The problem here is that I, as a working class person, suspect at a visceral level that those Very Significant Things are a load of crap. A bunch of working class patients feel the same way, which is one reason why it has been so difficult to bridge the gap between working class culture and acupuncture professional culture. If you find this observation jarring, ask yourself if these Very Significant Things are indeed very significant in the context of “Finding Normal”. Do the mentors put a lot of energy into what they wear, what letters are behind their names, the quantity of what they know, what other people think of them, or what they get paid?
In working class culture, professionalism is about your relationship to your job — your job itself, not all that other extraneous stuff. It’s about putting your job first, making sacrifices of time and energy and effort to become really good at something, and taking pride in that.  A professional is someone who can put himself or herself aside, if necessary, to do his or her job really well, who can consistently rise to the occasion to do the job as it needs to be done. If you’re a working class professional, you believe that the work you do is worth doing, and that is why you do it, not just because you get paid for it. You care about doing it well, regardless of whether anybody is watching you or applauding you or thinking that what you do is important.  If you’re really lucky, like David Fitzgerald, you can say you were “born to do this shit”.

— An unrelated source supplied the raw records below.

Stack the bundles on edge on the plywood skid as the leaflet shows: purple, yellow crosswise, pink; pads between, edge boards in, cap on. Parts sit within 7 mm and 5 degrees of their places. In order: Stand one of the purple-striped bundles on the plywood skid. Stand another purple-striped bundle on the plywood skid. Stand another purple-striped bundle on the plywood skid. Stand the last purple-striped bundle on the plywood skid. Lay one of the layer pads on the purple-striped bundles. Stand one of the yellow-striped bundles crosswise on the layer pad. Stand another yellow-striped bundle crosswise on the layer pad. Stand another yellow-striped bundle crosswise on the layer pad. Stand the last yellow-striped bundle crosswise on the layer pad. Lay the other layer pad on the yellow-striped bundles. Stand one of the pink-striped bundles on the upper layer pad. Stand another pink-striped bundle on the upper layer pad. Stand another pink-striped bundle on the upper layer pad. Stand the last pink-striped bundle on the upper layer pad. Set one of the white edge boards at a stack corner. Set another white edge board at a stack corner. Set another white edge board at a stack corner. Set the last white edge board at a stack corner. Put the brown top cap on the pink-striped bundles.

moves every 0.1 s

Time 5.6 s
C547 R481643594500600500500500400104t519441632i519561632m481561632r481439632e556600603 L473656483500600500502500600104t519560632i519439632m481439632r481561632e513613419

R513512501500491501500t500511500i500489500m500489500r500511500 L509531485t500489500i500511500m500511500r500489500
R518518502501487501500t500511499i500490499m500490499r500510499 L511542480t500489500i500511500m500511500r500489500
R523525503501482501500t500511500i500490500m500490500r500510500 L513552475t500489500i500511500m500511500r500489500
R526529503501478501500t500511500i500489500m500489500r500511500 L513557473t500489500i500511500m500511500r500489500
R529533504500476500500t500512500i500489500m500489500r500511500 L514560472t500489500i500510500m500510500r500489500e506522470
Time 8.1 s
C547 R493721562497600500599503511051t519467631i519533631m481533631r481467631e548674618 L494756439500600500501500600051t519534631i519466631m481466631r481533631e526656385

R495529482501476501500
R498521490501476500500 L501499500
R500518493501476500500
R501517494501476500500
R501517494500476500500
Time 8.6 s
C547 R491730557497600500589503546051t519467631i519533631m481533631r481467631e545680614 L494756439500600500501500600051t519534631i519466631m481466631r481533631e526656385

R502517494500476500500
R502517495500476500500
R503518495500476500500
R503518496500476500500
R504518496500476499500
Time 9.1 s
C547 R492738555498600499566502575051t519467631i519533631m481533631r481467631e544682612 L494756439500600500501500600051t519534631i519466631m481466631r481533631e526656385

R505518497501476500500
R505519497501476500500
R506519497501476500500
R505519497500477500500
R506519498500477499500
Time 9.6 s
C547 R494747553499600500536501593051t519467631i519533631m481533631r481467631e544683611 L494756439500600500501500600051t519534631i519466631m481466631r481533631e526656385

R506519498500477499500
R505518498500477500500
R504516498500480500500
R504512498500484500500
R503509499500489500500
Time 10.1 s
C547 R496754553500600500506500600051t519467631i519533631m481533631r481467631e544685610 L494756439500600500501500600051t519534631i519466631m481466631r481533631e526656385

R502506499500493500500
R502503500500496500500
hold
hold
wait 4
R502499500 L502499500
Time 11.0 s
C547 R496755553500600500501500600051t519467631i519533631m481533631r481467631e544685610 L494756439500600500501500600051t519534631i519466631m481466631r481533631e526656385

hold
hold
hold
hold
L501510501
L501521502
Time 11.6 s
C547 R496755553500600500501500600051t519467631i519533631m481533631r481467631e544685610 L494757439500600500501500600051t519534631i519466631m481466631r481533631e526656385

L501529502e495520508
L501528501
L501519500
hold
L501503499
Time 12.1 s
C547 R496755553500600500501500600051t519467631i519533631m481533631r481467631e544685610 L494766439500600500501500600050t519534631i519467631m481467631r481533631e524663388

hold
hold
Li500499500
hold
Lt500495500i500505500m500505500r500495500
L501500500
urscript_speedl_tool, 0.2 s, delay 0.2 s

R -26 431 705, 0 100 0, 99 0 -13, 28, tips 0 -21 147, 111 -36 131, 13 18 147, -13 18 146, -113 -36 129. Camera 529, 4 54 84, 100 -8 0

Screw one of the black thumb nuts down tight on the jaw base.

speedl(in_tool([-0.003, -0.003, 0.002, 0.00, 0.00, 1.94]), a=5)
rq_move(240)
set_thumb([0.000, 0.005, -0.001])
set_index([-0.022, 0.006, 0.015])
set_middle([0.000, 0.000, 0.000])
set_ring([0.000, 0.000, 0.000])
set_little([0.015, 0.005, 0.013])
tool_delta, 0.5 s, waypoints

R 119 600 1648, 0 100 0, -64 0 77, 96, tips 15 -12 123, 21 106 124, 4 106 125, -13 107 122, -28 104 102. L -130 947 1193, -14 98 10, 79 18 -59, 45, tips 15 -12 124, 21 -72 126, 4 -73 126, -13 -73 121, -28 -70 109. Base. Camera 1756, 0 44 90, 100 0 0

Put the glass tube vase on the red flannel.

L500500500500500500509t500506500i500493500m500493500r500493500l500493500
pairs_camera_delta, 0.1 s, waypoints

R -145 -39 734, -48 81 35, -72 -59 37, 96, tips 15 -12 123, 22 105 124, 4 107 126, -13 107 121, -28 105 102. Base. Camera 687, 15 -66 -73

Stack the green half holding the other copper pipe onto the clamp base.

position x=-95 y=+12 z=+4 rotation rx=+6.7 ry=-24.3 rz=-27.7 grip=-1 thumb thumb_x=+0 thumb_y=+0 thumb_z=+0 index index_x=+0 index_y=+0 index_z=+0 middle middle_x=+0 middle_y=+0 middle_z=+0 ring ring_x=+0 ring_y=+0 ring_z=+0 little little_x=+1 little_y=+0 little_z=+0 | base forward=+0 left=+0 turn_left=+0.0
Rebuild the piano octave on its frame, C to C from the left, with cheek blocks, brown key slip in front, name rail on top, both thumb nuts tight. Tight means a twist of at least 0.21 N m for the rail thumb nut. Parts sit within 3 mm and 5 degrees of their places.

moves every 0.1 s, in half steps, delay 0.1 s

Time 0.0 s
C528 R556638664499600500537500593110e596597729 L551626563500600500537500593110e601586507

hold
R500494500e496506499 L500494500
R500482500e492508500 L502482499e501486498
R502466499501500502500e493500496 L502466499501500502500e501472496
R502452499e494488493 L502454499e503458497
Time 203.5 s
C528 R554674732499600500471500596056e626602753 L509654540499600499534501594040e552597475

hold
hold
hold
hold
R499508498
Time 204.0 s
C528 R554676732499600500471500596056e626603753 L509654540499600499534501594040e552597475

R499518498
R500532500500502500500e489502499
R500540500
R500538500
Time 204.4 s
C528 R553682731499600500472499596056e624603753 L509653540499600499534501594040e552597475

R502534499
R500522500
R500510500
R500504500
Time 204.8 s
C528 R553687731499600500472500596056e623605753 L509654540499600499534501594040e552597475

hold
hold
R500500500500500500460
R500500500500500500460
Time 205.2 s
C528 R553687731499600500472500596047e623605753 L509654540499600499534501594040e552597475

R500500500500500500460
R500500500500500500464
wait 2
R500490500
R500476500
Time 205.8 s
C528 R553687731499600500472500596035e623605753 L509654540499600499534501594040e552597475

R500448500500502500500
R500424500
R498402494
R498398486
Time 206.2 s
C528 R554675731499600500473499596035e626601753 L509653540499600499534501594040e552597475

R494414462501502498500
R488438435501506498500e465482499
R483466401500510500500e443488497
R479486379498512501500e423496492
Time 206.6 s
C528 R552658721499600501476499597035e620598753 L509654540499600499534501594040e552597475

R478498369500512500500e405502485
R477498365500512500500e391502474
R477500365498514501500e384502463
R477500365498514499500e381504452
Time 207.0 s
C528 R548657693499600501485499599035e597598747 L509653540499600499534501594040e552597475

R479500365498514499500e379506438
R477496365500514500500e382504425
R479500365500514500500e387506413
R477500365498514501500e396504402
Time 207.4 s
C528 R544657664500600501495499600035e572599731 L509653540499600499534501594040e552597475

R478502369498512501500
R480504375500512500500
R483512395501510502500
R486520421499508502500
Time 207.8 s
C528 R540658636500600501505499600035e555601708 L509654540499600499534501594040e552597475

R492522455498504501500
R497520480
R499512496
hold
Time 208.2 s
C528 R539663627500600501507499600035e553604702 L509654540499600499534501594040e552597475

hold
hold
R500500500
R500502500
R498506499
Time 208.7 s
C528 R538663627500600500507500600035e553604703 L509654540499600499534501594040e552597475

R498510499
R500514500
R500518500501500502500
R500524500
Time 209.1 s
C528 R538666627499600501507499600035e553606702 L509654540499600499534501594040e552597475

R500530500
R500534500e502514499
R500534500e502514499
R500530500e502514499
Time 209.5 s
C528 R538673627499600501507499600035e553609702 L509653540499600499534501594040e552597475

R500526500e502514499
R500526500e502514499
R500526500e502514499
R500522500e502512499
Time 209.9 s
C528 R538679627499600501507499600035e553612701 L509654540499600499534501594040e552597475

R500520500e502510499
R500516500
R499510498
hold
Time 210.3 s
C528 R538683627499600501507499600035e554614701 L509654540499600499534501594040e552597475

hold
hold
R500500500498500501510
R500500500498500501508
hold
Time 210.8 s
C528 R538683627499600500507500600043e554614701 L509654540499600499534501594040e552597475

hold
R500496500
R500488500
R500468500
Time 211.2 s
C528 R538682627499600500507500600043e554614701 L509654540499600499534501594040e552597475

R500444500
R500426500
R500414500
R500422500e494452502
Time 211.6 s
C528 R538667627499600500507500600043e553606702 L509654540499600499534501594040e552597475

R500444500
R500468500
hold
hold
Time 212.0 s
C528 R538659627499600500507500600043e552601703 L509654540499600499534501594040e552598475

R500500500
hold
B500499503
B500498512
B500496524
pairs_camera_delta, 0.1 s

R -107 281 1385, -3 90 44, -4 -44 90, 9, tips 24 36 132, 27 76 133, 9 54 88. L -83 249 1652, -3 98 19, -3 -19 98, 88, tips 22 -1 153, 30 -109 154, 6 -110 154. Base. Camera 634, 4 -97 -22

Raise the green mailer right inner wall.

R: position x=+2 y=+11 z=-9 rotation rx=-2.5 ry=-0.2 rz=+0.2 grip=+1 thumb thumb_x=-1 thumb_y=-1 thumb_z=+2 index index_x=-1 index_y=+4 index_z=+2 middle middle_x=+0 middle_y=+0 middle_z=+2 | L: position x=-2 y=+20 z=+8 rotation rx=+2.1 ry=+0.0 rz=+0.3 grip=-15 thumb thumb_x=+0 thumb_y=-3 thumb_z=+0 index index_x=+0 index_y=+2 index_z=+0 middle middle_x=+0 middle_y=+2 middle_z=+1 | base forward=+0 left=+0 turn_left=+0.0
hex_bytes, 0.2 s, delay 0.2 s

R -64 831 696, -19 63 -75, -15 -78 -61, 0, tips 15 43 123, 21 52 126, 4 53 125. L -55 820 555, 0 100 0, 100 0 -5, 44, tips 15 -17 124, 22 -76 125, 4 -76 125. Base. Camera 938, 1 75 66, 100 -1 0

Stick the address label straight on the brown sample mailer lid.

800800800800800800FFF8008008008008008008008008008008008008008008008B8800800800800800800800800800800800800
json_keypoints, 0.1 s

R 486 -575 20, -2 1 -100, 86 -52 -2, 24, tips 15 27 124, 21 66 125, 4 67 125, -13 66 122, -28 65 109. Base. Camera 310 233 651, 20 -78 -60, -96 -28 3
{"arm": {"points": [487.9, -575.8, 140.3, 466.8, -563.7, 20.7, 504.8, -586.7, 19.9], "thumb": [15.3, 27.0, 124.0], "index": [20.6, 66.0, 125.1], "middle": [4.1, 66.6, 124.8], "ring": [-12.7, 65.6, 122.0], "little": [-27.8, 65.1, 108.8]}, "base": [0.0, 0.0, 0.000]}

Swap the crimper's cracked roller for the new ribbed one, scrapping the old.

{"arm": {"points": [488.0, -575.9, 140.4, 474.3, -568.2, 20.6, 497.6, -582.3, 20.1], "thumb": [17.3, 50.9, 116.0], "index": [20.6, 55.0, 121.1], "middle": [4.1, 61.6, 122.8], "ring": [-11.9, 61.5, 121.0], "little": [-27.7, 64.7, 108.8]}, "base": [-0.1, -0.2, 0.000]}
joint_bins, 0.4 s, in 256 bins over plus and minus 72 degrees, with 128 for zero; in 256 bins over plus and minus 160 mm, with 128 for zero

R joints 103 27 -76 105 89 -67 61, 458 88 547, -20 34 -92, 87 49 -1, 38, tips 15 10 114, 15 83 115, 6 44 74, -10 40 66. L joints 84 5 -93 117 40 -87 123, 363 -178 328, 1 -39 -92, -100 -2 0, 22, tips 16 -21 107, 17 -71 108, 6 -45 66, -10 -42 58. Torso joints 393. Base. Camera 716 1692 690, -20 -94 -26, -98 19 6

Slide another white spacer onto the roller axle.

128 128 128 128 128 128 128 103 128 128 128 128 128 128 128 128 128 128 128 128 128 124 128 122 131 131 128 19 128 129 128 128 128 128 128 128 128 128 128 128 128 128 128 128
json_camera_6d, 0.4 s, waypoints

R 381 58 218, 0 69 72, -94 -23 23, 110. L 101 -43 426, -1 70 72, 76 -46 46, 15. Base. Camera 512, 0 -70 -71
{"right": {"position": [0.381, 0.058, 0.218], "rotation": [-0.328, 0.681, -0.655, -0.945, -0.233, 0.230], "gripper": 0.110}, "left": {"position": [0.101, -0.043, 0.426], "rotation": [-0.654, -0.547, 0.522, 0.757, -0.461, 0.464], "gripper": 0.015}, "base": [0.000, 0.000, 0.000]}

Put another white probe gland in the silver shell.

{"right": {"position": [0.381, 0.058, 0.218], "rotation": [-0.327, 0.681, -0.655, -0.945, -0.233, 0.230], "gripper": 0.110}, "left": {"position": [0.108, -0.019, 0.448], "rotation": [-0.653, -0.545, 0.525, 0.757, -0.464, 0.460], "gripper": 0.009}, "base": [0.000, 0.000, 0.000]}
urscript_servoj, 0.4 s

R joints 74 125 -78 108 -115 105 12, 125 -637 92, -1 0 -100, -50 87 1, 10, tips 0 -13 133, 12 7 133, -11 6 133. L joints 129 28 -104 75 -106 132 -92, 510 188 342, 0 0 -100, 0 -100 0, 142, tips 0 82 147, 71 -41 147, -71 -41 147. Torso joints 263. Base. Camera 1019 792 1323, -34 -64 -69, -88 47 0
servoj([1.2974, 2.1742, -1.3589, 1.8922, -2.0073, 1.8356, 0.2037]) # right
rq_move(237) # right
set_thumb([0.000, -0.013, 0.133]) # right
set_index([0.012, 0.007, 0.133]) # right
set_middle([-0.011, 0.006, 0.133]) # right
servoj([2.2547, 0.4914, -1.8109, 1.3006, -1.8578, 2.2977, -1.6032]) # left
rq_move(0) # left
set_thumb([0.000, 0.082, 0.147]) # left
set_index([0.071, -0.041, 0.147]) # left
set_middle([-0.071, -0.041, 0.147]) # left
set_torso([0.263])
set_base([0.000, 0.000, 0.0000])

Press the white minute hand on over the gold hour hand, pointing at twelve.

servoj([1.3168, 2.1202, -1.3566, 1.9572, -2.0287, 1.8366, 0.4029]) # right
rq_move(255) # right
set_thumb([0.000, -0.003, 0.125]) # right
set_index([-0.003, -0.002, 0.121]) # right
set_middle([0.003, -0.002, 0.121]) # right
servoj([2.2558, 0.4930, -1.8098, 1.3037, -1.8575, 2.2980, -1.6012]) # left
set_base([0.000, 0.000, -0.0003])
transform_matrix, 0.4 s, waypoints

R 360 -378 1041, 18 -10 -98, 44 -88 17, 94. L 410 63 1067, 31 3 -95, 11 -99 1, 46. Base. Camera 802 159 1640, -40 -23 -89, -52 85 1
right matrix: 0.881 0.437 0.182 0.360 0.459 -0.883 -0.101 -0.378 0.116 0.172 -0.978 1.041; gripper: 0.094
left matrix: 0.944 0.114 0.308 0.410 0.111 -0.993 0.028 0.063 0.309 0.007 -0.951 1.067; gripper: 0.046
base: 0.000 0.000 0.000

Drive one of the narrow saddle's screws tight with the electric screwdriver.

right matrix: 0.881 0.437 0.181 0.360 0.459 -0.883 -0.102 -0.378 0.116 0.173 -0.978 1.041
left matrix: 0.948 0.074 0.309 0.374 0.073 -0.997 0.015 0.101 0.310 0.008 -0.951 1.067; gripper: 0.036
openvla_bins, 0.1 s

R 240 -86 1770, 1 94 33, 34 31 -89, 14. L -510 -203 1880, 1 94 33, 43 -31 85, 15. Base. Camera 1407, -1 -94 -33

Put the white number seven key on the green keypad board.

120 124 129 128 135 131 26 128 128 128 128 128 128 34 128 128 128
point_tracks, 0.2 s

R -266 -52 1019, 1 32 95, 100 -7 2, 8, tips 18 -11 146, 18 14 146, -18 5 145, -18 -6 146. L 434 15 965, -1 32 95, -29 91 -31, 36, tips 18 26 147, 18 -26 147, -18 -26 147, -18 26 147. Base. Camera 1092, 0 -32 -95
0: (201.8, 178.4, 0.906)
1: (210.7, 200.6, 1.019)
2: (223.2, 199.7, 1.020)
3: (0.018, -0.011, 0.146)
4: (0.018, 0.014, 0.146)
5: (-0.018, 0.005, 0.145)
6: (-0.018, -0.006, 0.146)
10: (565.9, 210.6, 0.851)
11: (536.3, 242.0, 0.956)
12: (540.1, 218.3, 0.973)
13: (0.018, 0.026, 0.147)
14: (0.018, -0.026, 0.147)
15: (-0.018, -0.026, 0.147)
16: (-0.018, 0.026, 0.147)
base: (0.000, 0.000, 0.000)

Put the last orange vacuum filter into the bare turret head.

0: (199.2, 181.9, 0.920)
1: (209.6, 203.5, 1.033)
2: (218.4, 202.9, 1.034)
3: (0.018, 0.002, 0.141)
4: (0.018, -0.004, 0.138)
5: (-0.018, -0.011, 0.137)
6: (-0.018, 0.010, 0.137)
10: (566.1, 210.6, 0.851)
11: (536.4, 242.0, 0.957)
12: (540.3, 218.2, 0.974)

In hindsight, I survived for as long as I did as an acupuncturist, long enough anyway to figure out the community acupuncture model, in part because I just loved acupuncture as itself. I loved handling needles, I loved taking pulses, I loved watching people fall asleep and wake up feeling better — hell, I loved restocking the cotton balls. I loved being in the clinic, period. Being working class was part of what made loving acupuncture enough to keep me in the field when a lot of my contemporaries were bailing out, because acupuncture was What I Did. And when you’re working class, What You Do is enormously important (in part, of course, because you don’t have that much else) . What You Do, as distinct from What Other People Think of What You Do. My grandfather was a gas station attendant — not a mechanic, a gas station attendant. He pumped gas, cleaned windshields, and never learned how to drive. I remember him telling me he loved the smell of gasoline. I did not grow up with the expectation that other people were going to respect what I did for a living. I did grow up, however, with the expectation that I would respect it, love it, take it seriously.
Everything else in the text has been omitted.